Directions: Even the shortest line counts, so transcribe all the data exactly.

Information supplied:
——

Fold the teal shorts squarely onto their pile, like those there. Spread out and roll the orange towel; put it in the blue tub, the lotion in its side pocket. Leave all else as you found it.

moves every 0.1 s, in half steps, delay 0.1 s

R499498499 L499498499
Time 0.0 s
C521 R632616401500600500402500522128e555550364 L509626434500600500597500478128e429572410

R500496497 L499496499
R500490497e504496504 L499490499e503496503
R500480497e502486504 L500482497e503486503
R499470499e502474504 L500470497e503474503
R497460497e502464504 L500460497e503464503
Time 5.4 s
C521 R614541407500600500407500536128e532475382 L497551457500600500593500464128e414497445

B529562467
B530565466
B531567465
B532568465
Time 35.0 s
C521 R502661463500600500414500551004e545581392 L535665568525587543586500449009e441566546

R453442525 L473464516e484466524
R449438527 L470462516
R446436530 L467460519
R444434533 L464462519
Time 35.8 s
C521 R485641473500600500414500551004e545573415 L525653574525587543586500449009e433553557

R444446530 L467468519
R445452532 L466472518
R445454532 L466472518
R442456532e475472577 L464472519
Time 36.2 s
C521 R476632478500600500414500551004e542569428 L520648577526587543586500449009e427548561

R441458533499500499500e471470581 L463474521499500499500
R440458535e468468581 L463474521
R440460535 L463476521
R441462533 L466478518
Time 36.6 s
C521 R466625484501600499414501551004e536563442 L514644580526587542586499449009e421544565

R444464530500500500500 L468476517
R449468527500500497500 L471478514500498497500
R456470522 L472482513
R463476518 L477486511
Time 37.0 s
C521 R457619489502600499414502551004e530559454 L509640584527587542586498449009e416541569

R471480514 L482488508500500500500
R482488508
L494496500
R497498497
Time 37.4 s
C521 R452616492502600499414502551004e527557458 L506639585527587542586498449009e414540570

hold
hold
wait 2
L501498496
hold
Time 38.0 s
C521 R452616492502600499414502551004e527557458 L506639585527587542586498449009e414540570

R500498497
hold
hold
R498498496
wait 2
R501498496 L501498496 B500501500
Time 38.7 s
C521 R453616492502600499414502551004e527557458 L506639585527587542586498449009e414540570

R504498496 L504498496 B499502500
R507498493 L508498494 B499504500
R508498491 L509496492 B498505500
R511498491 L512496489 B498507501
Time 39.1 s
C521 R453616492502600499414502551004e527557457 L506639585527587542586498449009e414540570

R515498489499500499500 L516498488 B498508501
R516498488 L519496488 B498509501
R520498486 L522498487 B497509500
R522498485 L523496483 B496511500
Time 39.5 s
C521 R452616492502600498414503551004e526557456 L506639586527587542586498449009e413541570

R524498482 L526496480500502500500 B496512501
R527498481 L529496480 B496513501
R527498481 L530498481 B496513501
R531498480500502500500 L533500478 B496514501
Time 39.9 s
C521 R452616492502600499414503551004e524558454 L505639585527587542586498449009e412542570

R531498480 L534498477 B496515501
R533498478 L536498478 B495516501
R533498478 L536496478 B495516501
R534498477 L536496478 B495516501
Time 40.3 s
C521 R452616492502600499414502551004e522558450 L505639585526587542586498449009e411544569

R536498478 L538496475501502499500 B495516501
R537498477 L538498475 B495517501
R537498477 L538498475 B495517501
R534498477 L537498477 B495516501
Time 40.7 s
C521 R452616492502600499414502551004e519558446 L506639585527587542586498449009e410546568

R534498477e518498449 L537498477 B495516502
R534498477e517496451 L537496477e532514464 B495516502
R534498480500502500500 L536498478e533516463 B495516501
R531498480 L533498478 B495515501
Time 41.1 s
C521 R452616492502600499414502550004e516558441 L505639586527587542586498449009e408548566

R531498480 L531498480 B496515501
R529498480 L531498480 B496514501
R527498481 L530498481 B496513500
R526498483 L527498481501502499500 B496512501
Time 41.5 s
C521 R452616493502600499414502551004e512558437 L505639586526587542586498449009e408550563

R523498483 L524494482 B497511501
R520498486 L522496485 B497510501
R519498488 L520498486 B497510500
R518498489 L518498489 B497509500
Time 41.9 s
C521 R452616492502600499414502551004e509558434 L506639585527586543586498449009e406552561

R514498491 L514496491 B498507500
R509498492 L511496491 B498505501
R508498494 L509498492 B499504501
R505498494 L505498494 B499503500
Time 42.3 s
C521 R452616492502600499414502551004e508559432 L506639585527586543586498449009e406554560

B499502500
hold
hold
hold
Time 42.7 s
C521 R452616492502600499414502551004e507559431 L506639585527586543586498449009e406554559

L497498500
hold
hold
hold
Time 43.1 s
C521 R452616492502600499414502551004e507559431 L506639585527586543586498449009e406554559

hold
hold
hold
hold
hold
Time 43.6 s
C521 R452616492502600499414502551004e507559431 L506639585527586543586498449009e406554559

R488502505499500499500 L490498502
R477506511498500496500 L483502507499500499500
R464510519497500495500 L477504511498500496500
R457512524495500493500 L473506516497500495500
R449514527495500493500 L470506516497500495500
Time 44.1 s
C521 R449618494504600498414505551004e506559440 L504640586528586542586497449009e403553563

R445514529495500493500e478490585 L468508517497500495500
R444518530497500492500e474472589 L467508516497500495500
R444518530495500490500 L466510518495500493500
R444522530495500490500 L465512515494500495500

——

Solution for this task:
Fold the teal shorts squarely onto their pile, like those there. Spread out and roll the orange towel; put it in the blue tub, the lotion in its side pocket. Leave all else as you found it.

moves every 0.1 s, in half steps, delay 0.1 s

R499498499 L499498499
Time 0.0 s
C521 R632616401500600500402500522128e555550364 L509626434500600500597500478128e429572410

R500496497 L499496499
R500490497e504496504 L499490499e503496503
R500480497e502486504 L500482497e503486503
R499470499e502474504 L500470497e503474503
R497460497e502464504 L500460497e503464503
Time 5.4 s
C521 R614541407500600500407500536128e532475382 L497551457500600500593500464128e414497445

B529562467
B530565466
B531567465
B532568465
Time 35.0 s
C521 R502661463500600500414500551004e545581392 L535665568525587543586500449009e441566546

R453442525 L473464516e484466524
R449438527 L470462516
R446436530 L467460519
R444434533 L464462519
Time 35.8 s
C521 R485641473500600500414500551004e545573415 L525653574525587543586500449009e433553557

R444446530 L467468519
R445452532 L466472518
R445454532 L466472518
R442456532e475472577 L464472519
Time 36.2 s
C521 R476632478500600500414500551004e542569428 L520648577526587543586500449009e427548561

R441458533499500499500e471470581 L463474521499500499500
R440458535e468468581 L463474521
R440460535 L463476521
R441462533 L466478518
Time 36.6 s
C521 R466625484501600499414501551004e536563442 L514644580526587542586499449009e421544565

R444464530500500500500 L468476517
R449468527500500497500 L471478514500498497500
R456470522 L472482513
R463476518 L477486511
Time 37.0 s
C521 R457619489502600499414502551004e530559454 L509640584527587542586498449009e416541569

R471480514 L482488508500500500500
R482488508
L494496500
R497498497
Time 37.4 s
C521 R452616492502600499414502551004e527557458 L506639585527587542586498449009e414540570

hold
hold
wait 2
L501498496
hold
Time 38.0 s
C521 R452616492502600499414502551004e527557458 L506639585527587542586498449009e414540570

R500498497
hold
hold
R498498496
wait 2
R501498496 L501498496 B500501500
Time 38.7 s
C521 R453616492502600499414502551004e527557458 L506639585527587542586498449009e414540570

R504498496 L504498496 B499502500
R507498493 L508498494 B499504500
R508498491 L509496492 B498505500
R511498491 L512496489 B498507501
Time 39.1 s
C521 R453616492502600499414502551004e527557457 L506639585527587542586498449009e414540570

R515498489499500499500 L516498488 B498508501
R516498488 L519496488 B498509501
R520498486 L522498487 B497509500
R522498485 L523496483 B496511500
Time 39.5 s
C521 R452616492502600498414503551004e526557456 L506639586527587542586498449009e413541570

R524498482 L526496480500502500500 B496512501
R527498481 L529496480 B496513501
R527498481 L530498481 B496513501
R531498480500502500500 L533500478 B496514501
Time 39.9 s
C521 R452616492502600499414503551004e524558454 L505639585527587542586498449009e412542570

R531498480 L534498477 B496515501
R533498478 L536498478 B495516501
R533498478 L536496478 B495516501
R534498477 L536496478 B495516501
Time 40.3 s
C521 R452616492502600499414502551004e522558450 L505639585526587542586498449009e411544569

R536498478 L538496475501502499500 B495516501
R537498477 L538498475 B495517501
R537498477 L538498475 B495517501
R534498477 L537498477 B495516501
Time 40.7 s
C521 R452616492502600499414502551004e519558446 L506639585527587542586498449009e410546568

R534498477e518498449 L537498477 B495516502
R534498477e517496451 L537496477e532514464 B495516502
R534498480500502500500 L536498478e533516463 B495516501
R531498480 L533498478 B495515501
Time 41.1 s
C521 R452616492502600499414502550004e516558441 L505639586527587542586498449009e408548566

R531498480 L531498480 B496515501
R529498480 L531498480 B496514501
R527498481 L530498481 B496513500
R526498483 L527498481501502499500 B496512501
Time 41.5 s
C521 R452616493502600499414502551004e512558437 L505639586526587542586498449009e408550563

R523498483 L524494482 B497511501
R520498486 L522496485 B497510501
R519498488 L520498486 B497510500
R518498489 L518498489 B497509500
Time 41.9 s
C521 R452616492502600499414502551004e509558434 L506639585527586543586498449009e406552561

R514498491 L514496491 B498507500
R509498492 L511496491 B498505501
R508498494 L509498492 B499504501
R505498494 L505498494 B499503500
Time 42.3 s
C521 R452616492502600499414502551004e508559432 L506639585527586543586498449009e406554560

B499502500
hold
hold
hold
Time 42.7 s
C521 R452616492502600499414502551004e507559431 L506639585527586543586498449009e406554559

L497498500
hold
hold
hold
Time 43.1 s
C521 R452616492502600499414502551004e507559431 L506639585527586543586498449009e406554559

hold
hold
hold
hold
hold
Time 43.6 s
C521 R452616492502600499414502551004e507559431 L506639585527586543586498449009e406554559

R488502505499500499500 L490498502
R477506511498500496500 L483502507499500499500
R464510519497500495500 L477504511498500496500
R457512524495500493500 L473506516497500495500
R449514527495500493500 L470506516497500495500
Time 44.1 s
C521 R449618494504600498414505551004e506559440 L504640586528586542586497449009e403553563

R445514529495500493500e478490585 L468508517497500495500
R444518530497500492500e474472589 L467508516497500495500
R444518530495500490500 L466510518495500493500
R444522530495500490500 L465512515494500495500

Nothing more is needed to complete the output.